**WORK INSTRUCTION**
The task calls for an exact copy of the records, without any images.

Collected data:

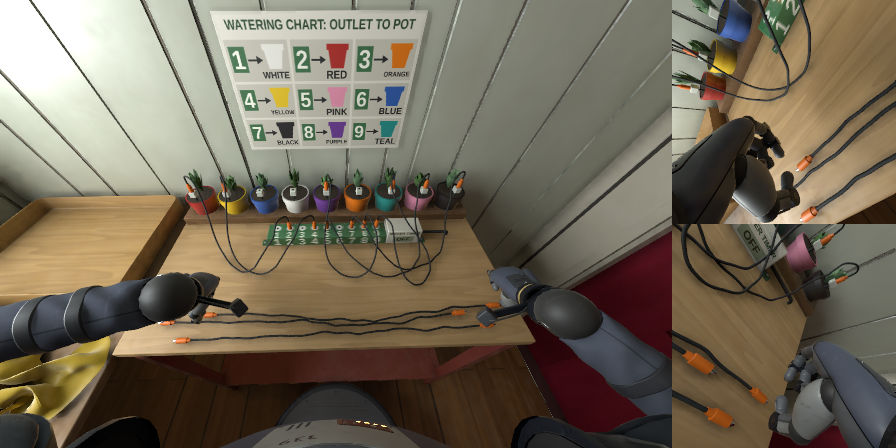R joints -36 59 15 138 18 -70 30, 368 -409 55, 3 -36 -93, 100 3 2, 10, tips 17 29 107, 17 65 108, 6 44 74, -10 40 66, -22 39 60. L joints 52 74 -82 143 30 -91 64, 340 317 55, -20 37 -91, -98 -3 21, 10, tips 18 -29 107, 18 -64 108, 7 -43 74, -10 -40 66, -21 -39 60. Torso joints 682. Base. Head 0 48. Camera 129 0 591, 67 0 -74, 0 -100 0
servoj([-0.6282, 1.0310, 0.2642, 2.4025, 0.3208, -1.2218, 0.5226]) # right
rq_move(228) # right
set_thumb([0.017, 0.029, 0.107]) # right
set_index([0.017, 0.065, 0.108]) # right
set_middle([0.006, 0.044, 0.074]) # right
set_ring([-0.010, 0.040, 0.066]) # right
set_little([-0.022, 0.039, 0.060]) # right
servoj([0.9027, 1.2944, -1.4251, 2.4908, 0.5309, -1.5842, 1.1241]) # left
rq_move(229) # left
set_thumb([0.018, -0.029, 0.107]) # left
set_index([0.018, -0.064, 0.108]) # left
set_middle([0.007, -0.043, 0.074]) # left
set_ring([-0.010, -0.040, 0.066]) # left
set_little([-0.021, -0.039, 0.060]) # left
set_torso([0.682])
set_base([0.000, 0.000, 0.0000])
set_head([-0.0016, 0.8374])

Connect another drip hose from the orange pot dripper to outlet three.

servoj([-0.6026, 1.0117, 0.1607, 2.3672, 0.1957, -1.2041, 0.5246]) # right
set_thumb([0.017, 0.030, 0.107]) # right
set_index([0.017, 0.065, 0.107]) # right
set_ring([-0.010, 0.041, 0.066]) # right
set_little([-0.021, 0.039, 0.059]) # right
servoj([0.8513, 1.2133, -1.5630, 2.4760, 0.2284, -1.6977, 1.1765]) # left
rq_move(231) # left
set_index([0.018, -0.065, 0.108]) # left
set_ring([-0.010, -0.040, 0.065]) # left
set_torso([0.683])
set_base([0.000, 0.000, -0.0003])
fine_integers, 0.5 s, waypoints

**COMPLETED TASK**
R joints -36 59 15 138 18 -70 30, 368 -409 55, 3 -36 -93, 100 3 2, 10, tips 17 29 107, 17 65 108, 6 44 74, -10 40 66, -22 39 60. L joints 52 74 -82 143 30 -91 64, 340 317 55, -20 37 -91, -98 -3 21, 10, tips 18 -29 107, 18 -64 108, 7 -43 74, -10 -40 66, -21 -39 60. Torso joints 682. Base. Head 0 48. Camera 129 0 591, 67 0 -74, 0 -100 0
servoj([-0.6282, 1.0310, 0.2642, 2.4025, 0.3208, -1.2218, 0.5226]) # right
rq_move(228) # right
set_thumb([0.017, 0.029, 0.107]) # right
set_index([0.017, 0.065, 0.108]) # right
set_middle([0.006, 0.044, 0.074]) # right
set_ring([-0.010, 0.040, 0.066]) # right
set_little([-0.022, 0.039, 0.060]) # right
servoj([0.9027, 1.2944, -1.4251, 2.4908, 0.5309, -1.5842, 1.1241]) # left
rq_move(229) # left
set_thumb([0.018, -0.029, 0.107]) # left
set_index([0.018, -0.064, 0.108]) # left
set_middle([0.007, -0.043, 0.074]) # left
set_ring([-0.010, -0.040, 0.066]) # left
set_little([-0.021, -0.039, 0.060]) # left
set_torso([0.682])
set_base([0.000, 0.000, 0.0000])
set_head([-0.0016, 0.8374])

Connect another drip hose from the orange pot dripper to outlet three.

servoj([-0.6026, 1.0117, 0.1607, 2.3672, 0.1957, -1.2041, 0.5246]) # right
set_thumb([0.017, 0.030, 0.107]) # right
set_index([0.017, 0.065, 0.107]) # right
set_ring([-0.010, 0.041, 0.066]) # right
set_little([-0.021, 0.039, 0.059]) # right
servoj([0.8513, 1.2133, -1.5630, 2.4760, 0.2284, -1.6977, 1.1765]) # left
rq_move(231) # left
set_index([0.018, -0.065, 0.108]) # left
set_ring([-0.010, -0.040, 0.065]) # left
set_torso([0.683])
set_base([0.000, 0.000, -0.0003])
fine_integers, 0.5 s, waypoints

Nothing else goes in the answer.